Use set_xlim() and set_ylim() to focus on specific coordinate ranges:

PYTHON
fig, ax = plt.subplots(1, 3, figsize = (12, 4))

ax[0].plot(x, y, x, y2)

ax[1].plot(x, y**2, 'k')
ax[1].set_ylim([0, 500])

ax[2].plot(x, y, x, y2)
ax[2].set_ylim([0, 100])
ax[2].set_xlim([1 ,4])

The subplots show the original range, a vertically capped curve, and a zoomed-in coordinates window:

Three subplots demonstrating different axis limit configurations

Axis Scales

Change scale types (e.g., to a logarithmic scale) using set_yscale():

PYTHON
fig, ax = plt.subplots(1, 2, figsize= (10, 4))
ax[0].plot(x, y, x, y2)

ax[1].plot(x, np.exp(x))
ax[1].set_yscale('log')
fig.tight_layout()

The log-scale subplot linearizes the exponential values along the y-axis:

Subplots comparing linear scale vs logarithmic y-axis scale

Custom Ticks and Formatting

Specify custom tick coordinates and labels, using raw strings for LaTeX mathematical notation:

PYTHON
fig, ax = plt.subplots(figsize = (10,5))
ax.plot(x, y2)
ax.set_xticks([1 , 3, 5, 10])
ax.set_xticklabels([r'a', r'b', r'$\gamma$', r'$\delta$'], fontsize=18)

ax.set_yticks([0, 100, 500])

The custom plot places labels and Greek letters at the tick marks:

Line plot with customized tick positions and Greek mathematical labels

Import the ticker module to configure locator and formatter classes:

PYTHON
from matplotlib import ticker

Apply scientific notation to tick values using a ScalarFormatter:

PYTHON
fig, ax = plt.subplots()
ax.plot(x, y2)
ax.set_title('Scientific Notation')

formatter = ticker.ScalarFormatter(useMathText=True)
formatter.set_scientific(True)
formatter.set_powerlimits((-1, 2))
ax.yaxis.set_major_formatter(formatter)

The y-axis formats the tick labels using scientific notation ():

Line plot displaying y-axis tick values formatted in scientific notation

Conclusion

In this tutorial, you explored Matplotlib's layout and customization pipeline.
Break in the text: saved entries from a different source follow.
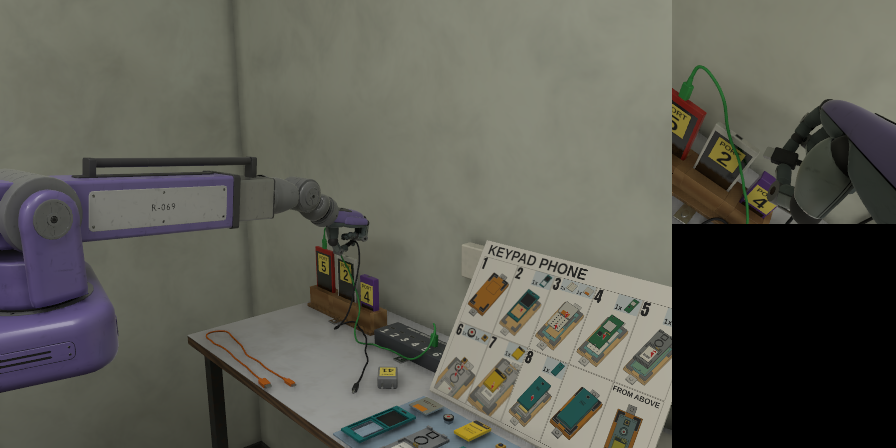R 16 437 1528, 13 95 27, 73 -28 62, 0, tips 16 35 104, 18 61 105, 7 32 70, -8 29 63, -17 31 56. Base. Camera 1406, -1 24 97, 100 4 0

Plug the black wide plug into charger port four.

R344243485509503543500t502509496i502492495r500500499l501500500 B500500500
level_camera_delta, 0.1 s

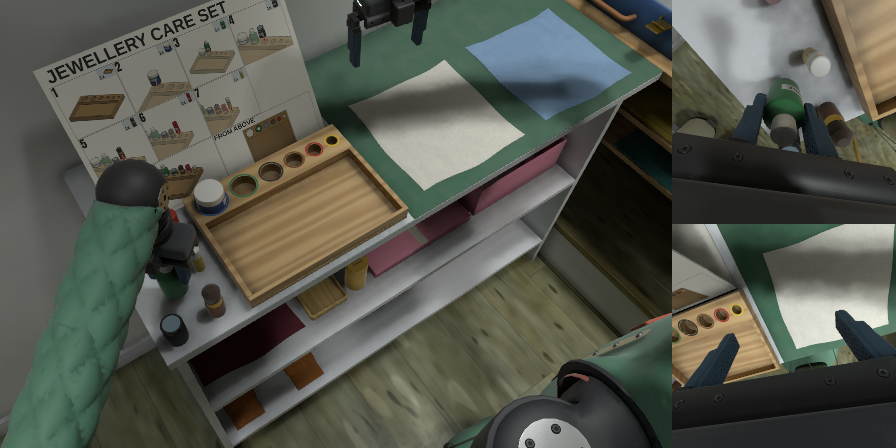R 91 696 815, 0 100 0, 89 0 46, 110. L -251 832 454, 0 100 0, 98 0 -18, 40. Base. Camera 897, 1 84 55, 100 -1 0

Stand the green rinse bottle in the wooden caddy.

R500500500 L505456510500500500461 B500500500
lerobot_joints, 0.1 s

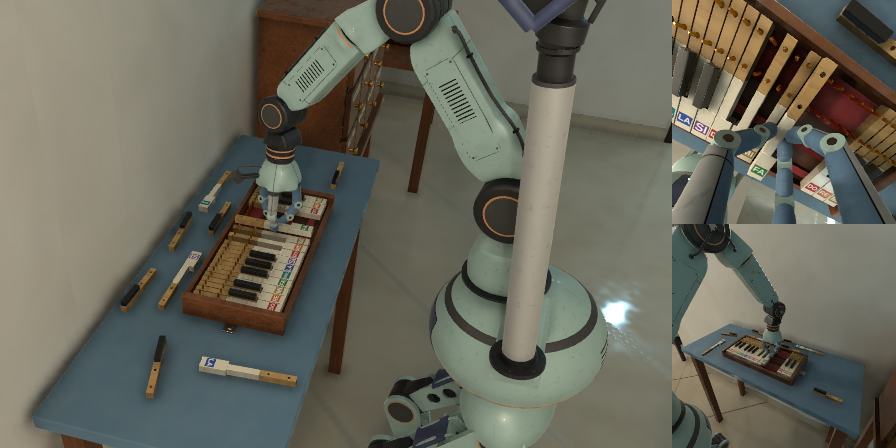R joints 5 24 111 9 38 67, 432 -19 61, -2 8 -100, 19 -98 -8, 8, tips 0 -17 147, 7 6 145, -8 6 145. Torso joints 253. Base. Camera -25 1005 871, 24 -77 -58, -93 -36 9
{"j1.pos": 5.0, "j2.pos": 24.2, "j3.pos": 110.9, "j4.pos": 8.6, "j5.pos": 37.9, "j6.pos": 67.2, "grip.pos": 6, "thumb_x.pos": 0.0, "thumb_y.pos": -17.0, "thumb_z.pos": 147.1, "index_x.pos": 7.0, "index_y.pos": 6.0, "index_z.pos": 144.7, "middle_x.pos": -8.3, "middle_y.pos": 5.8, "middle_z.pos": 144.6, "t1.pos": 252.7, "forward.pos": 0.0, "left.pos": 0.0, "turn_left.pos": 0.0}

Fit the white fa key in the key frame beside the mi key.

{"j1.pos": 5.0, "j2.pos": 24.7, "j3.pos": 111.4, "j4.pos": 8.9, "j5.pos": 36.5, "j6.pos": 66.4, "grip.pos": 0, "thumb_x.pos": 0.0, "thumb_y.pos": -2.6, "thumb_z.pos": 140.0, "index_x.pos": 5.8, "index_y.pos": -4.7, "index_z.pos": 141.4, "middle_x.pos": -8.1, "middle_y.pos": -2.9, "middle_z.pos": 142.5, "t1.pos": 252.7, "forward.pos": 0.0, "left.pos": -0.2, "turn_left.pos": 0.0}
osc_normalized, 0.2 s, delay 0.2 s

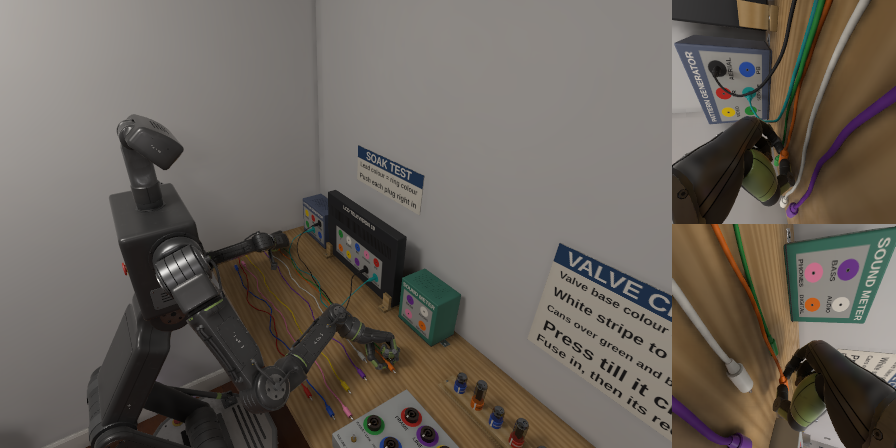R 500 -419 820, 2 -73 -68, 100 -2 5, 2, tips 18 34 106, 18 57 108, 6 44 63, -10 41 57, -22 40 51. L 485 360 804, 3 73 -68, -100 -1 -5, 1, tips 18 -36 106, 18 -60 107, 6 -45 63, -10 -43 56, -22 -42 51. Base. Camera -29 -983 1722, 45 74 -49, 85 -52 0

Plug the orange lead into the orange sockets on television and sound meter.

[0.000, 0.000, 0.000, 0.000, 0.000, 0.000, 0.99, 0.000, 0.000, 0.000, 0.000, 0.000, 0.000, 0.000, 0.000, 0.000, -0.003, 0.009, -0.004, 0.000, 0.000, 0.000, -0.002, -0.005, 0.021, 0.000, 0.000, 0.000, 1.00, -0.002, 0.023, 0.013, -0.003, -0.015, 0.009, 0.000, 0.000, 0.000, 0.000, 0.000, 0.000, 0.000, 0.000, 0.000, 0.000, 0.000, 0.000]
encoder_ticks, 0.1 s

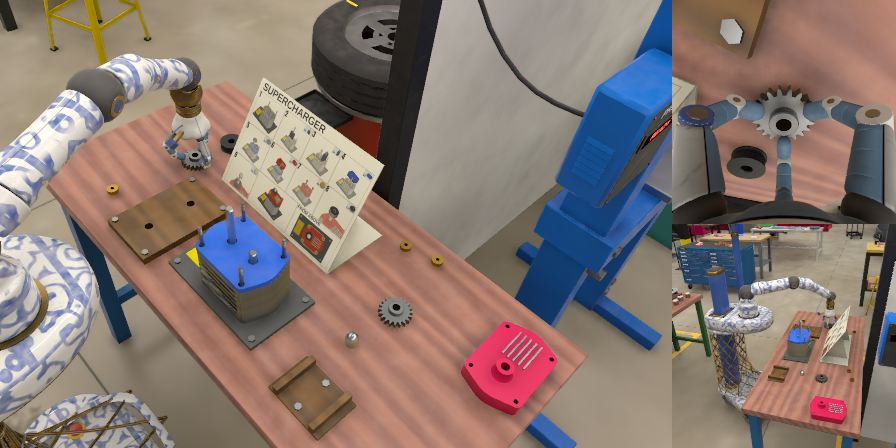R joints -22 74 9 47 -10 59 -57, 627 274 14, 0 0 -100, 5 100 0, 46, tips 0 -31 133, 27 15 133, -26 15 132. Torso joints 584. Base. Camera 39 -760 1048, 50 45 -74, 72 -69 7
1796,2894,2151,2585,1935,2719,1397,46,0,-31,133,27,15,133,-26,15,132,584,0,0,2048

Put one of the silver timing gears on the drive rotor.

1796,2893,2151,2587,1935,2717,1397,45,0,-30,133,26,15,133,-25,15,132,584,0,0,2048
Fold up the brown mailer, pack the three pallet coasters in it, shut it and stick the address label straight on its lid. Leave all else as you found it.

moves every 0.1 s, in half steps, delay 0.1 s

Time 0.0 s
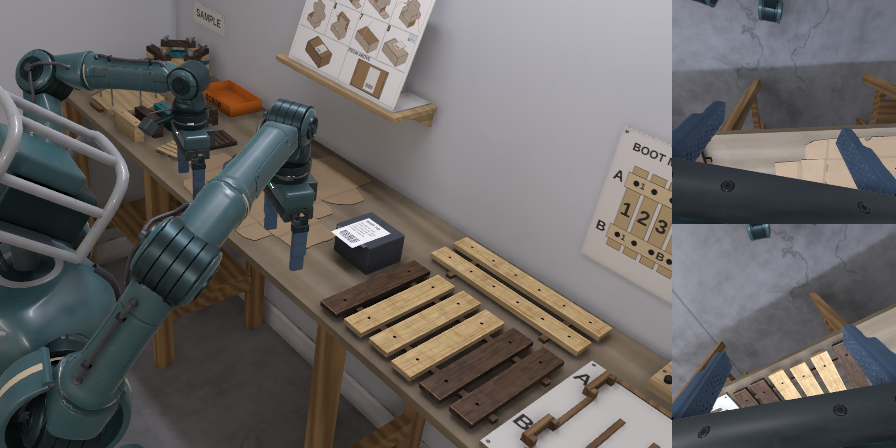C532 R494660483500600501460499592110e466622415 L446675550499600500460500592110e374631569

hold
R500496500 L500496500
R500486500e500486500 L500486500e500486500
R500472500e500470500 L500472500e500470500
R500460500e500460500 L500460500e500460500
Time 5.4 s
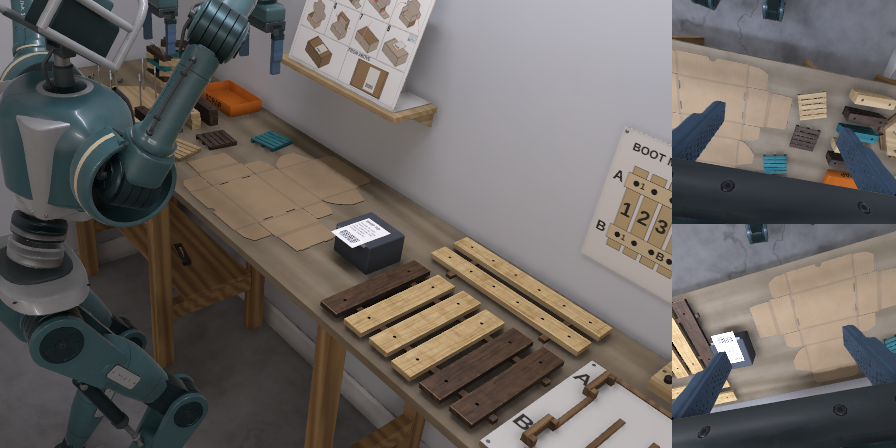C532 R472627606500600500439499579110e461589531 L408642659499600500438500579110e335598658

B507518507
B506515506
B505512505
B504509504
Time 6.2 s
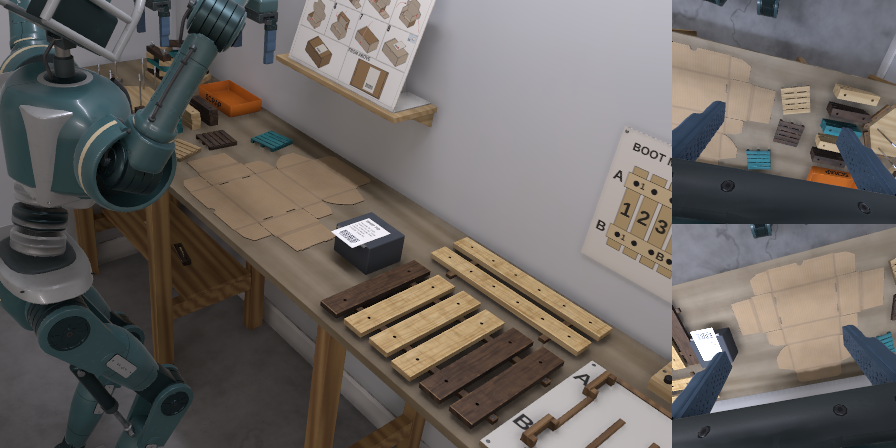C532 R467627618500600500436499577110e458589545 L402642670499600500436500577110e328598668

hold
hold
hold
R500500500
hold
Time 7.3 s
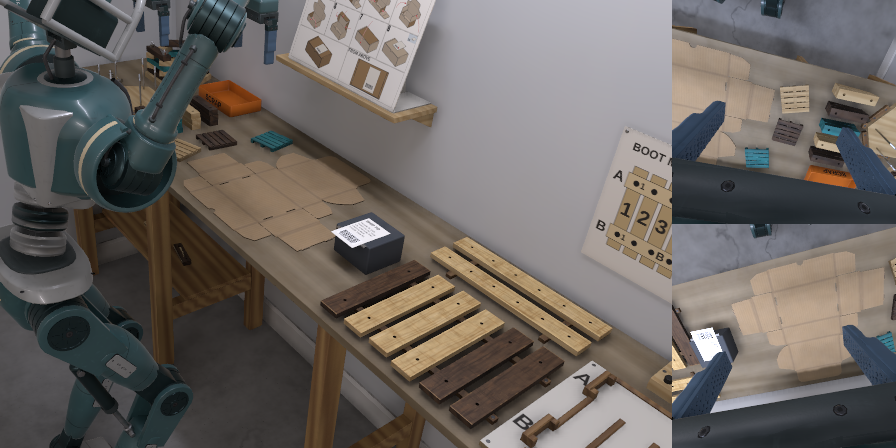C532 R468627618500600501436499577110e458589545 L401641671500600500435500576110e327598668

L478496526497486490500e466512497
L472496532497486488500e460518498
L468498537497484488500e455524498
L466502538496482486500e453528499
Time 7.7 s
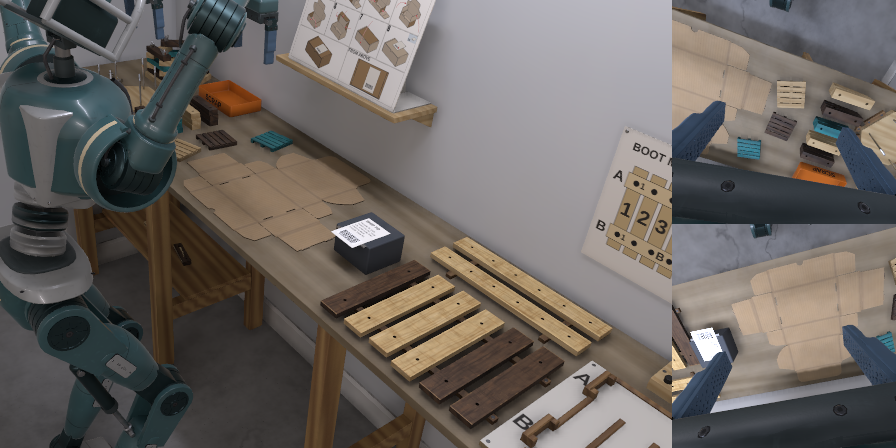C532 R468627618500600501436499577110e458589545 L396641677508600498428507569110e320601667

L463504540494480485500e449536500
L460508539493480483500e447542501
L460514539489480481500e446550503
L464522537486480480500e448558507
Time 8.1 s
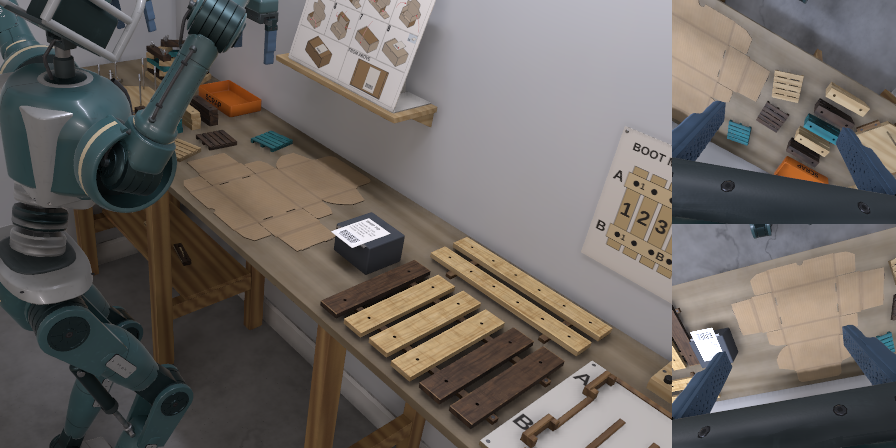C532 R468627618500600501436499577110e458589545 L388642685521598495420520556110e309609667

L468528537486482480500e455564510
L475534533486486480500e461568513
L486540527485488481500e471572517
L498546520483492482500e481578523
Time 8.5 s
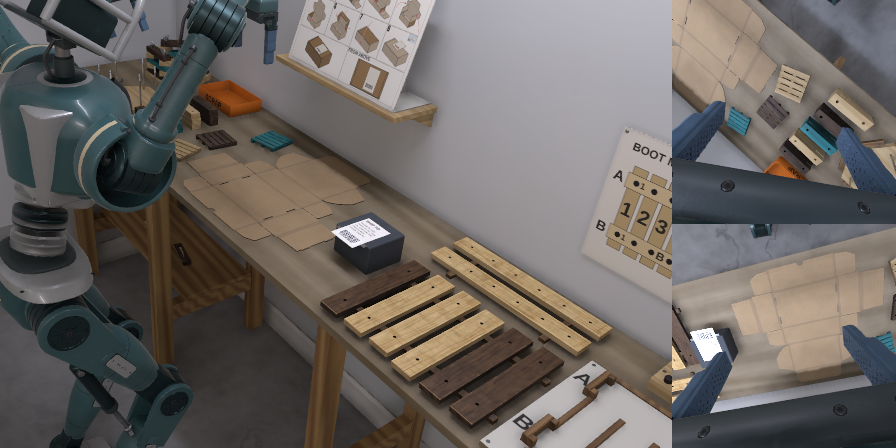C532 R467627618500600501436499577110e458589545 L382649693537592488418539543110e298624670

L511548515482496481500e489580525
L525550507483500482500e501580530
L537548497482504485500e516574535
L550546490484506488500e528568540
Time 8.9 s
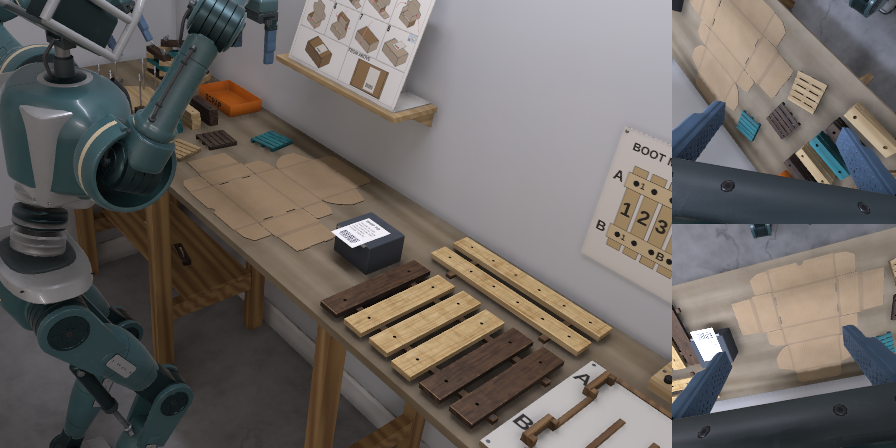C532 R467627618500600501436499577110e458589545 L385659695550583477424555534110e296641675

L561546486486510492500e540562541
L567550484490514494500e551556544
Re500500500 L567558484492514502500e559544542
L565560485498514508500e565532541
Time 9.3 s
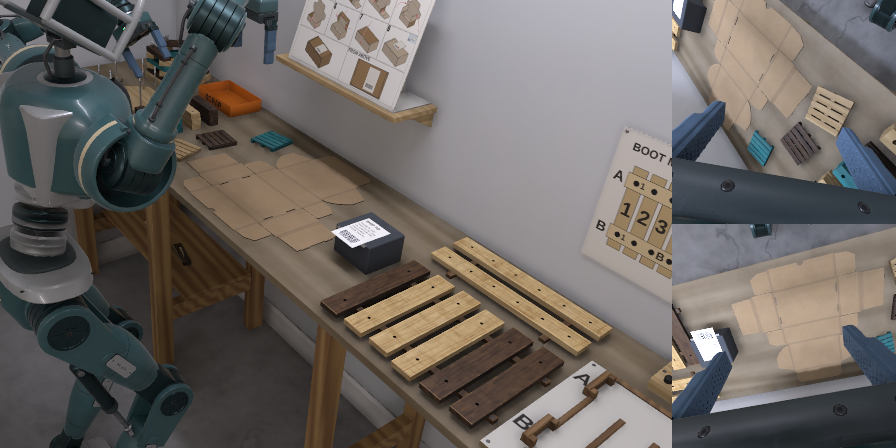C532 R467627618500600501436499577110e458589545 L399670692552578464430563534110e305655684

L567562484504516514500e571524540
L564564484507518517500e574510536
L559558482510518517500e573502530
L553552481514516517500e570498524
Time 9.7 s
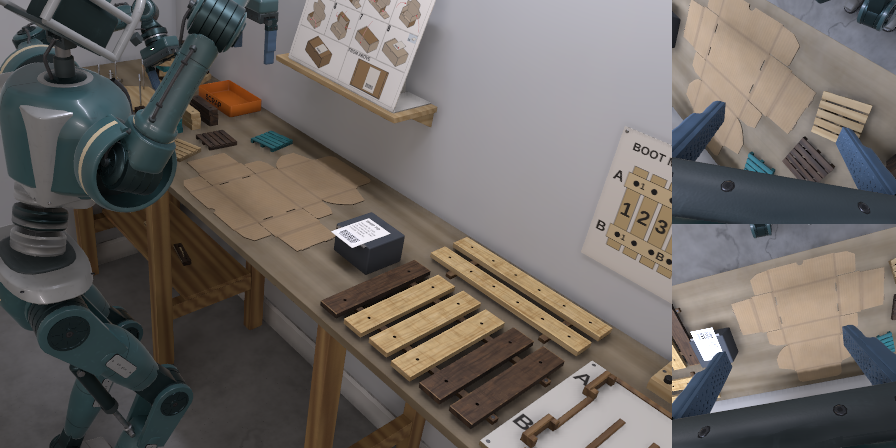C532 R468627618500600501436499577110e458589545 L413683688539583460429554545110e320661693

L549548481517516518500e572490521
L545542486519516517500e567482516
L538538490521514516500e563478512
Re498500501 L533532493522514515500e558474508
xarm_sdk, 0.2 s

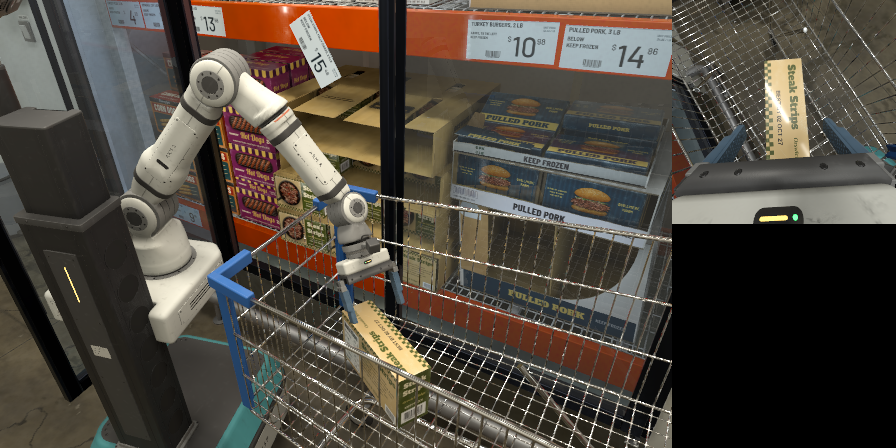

You built line, scatter, bar, histogram, and box plots, and configured subplots, inset axes, log scales, custom ticks, and scientific formatting.

Key takeaways:

  • PyPlot vs. Object-Oriented: The functional plt interface is useful for quick plotting, while the object-oriented API (fig, ax) is preferred for complex, multi-panel layouts.
  • Custom Insets: You can place coordinate axes anywhere on the canvas by specifying relative positioning values.
  • Tick Customization: Using locators and formatters allows you to configure Greek mathematical labels and scientific notation.
  • Layout Control: Functions like tight_layout() prevent overlapping text and keep label sizes legible across subplots.